His key paintings are The Dead Knight (1870) and The Pool of Bethesda (1877). Walter Crane, in his An Artist's Reminiscences (1907), described Bateman's painting as of.... "a magic world of romance and pictured poetry ... a twilight world of dark mysterious woodlands, haunted streams, meads of deep green starred with burning flowers, veiled in a dim and mystic light."

The Pool of Bethesda is at the Yale Centre of British Art. The Dead Knight is in a private collection, but there is a fine large color reproduction in the book The Last Romantics (1989).

Robert married the daughter of the Dean of Lichfield in 1883, and became a wealthy owner of property and land. His fortune led him to become a noted philanthropist of the time. He and his wife Caroline lived near Much Wenlock, Shropshire, at the 16th-Century Benthall Hall; now a National Trust property.

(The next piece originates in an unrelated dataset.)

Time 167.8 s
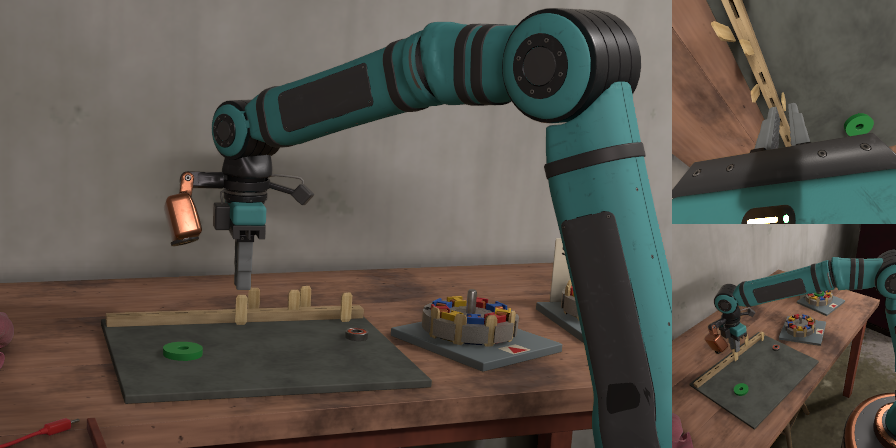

Bateman was a founder of the Society of Painters in Tempera in 1901. He is also said to have been an architect, although nothing is known about this aspect of his talent.

Bateman was also noted as a naturalist (corresponding with Charles Darwin), a botanical illustrator, sculptor, book illustrator, and an Italian scholar. He also left a horticultural legacy, in his planting of the gardens at Bentham Hall from 18901906 — much of his garden design there is still extant and is now maintained by the National Trust as part of Benthall Hall.